超能力者ってバレてしまっているなら仕方がない。引かれない程度に見せてやるか。

「ん、じゃあ、そこのポテト1本握ってみて。」

「はい、握ったよ。」

「それを今私の掌に転移させた。」

 テレポートさせたポテトを摘みあげ、そのまま口に放る。ちょっと塩辛い。

「あ、すごい!どんなトリック!?」

 握った手を開いて驚く魔法少女。

「手品じゃねえよ。タネも仕掛けも超能力だ。」

「すごい、こんなの魔法じゃできないよ。超能力ってすごいんだね。」

 屈託の無い無邪気な笑顔が心苦しい。そういうものじゃないんだ、これは。

「便利な事ばかりじゃないけどな。超能力者ってバレたら嫌だから隠してるし。」

「どうして?」

「そりゃ普通の人は超能力なんて使えないんだから色々と問題あるんだよ。大概は気味悪がられる。」

 そう、私の両親のように……、と最後に付け加えてセットのコーラを口に含む。この甘さが今は多少忌々しい。コーヒーにすればよかった。

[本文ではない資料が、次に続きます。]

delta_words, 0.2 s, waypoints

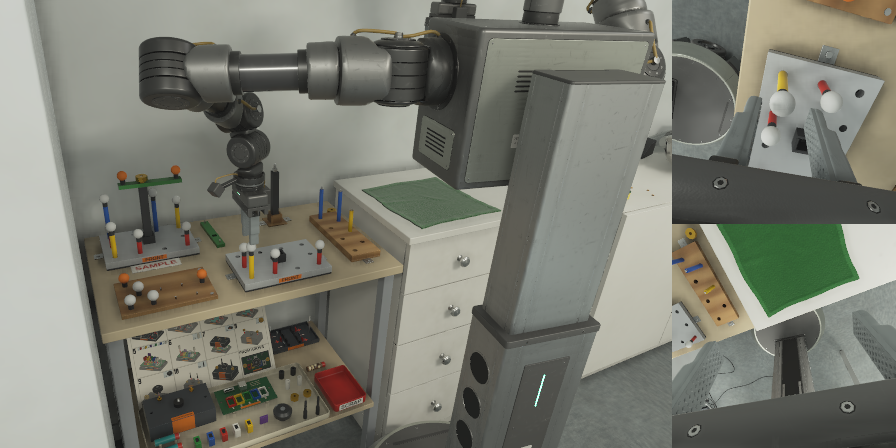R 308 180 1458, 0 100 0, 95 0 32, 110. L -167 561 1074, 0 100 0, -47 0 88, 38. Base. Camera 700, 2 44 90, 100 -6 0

「私が得体の知れない能力を持ってるもんだから、気味悪がられて今は両親とは別居中でね。ほぼ絶縁状態だ。今どこにいるのかすらわからない。生活費はこの力を悪用させてもらって自分で稼いでるよ。」

 先程までの笑顔とは対照的に真面目な顔で聞いている魔法少女に向かって自嘲気味に笑う。稼ぎの具体的な内容は秘密だけどな。勿論身体を売っているわけでは無い。

「……だからさ、私の事は黙ってて欲しいんだ。もう、他人のあんな顔は見たく無いからな。」

 別離の日の事は今でも鮮明に脳裏に焼き付いてしまっている。消したい記憶も消せない、こんな役立たずな能力のせいで私は家族を失ったのだ。

「…朝ね、私も一人暮らししているって言ったよね。」

真面目な顔のまま、魔法少女が口を開く。

「そんな事を聞いた気がするな。」

「私も…両親が居ないの。小さい頃に事故で、ね。それで遠方の親戚に引き取られた……っていうのが建前だけどそれは嘘。本当は魔法少女協会っていう団体に引き取られた。双子の妹と一緒にね。本当は高校卒業までその協会が運営する学校にいる予定だったんだけど、わがまま言ってここに帰ってきたんだ。」

 初めて会ってまだ数時間だが、初めて俯いたのを見た。励ましてくれてるのか同情してるのかよくわからない暴露をされても、正直困る。

「うん……、疑っているわけじゃないんだが、そんな協会本当にあるのか?ちょっと信じがたくてな……。」

「気持ちはわかるよ、大丈夫。それに本当にあるよ。だって、さっき私が魔法少女だって言ってもクラスのみんなはあなた以外誰一人として疑問を抱かなかったでしょ?あれはそういう魔法が私にかけられているからなのよ。」

なるほど、と思ってしまう。突拍子もないし、確証もないが、状況証拠的に認めざるを得ないようだ。

「そう言われると納得せざるを得ないな。」

「私達魔法少女が戦う相手は街中にも現れるから、衆人に見られても彼等が何も違和感を感じないように魔法がかけられているの。」

「ちょっと待て、魔法少女が何かと戦ってるなんて、現実でそんな話聞いた事ないぞ。」

「うん、そりゃそうだよ。だって私達が戦う相手は数十年前に根絶したもん。その後大規模な隠蔽工作も行われたし。」

「あー、つまりあれか、お前達はワクチンみたいなものなのか。」

「理解が早くて助かるわ。」

 つまりは、いつ敵が復活しても大丈夫なように魔法少女の育成だけは続けているという事だろう。ご苦労な事だ。

「というか、あれか……。私はこの世界の中ではイレギュラーで、相容れない存在だと思っていたんだが……世界は私が思っていたよりもおかしな世界だったんだな。」

「そういうことになるのかな?とりあえず、私には今までみたいに隠し事なんてしなくていいんだよ。」

「そうさせてもらおうかな。隠すのも案外疲れるんだ。……ところで、さっき双子の妹が居るって言ってたよな?ああいや、嫌なら別に話さなくてもいいんだが、その妹さんは今どうしてるんだ?」

 藪蛇かもしれないのを承知で先程少し引っかかった事を質問してみる。

「ああ、いいよ別に。うん。あの子はね、今も協会の高校に通ってるよ。あそこ一貫校だから。」

「なるほど。」

「あの子も私にどうしてもついていくんだって聞かなかったんだけどね、あの子私よりよっぽど魔法少女としての適性が高いから、協会がダメだって。逆に私は魔法少女としては役立たずだから、結構すんなり通ったの。」

「使える魔法がリーサルウェポン1つだけな魔法少女はそりゃな……。」

「えへへ。照れるなぁ。」

「褒めてない。」

 先程までしんみりとした空気だったのに一転して、堪えきれず2人で笑う。私がこんな風に誰かと笑うなんて何年ぶりだろうか。この目の前の魔法少女には、使える魔法がもう一つだけ他にあるのかもしれない。

気づけば日は傾き、空が茜色に染まっていた。

「じゃあまた明日、学校でね!」

 ブンブンと、大げさに手を振る魔法少女と今朝ぶつかった曲がり角で別れる。かなりの近所のようだ。もしかしたら、同じ小学校だったのかもしれない。

「……これから、騒がしくなりそうだな。」

 夕暮れともなるとまだ少し肌寒い季節、吹き抜けた春風に思わず身震いしながら呟く。さて、帰ったら夕飯と明日の弁当作らないとな。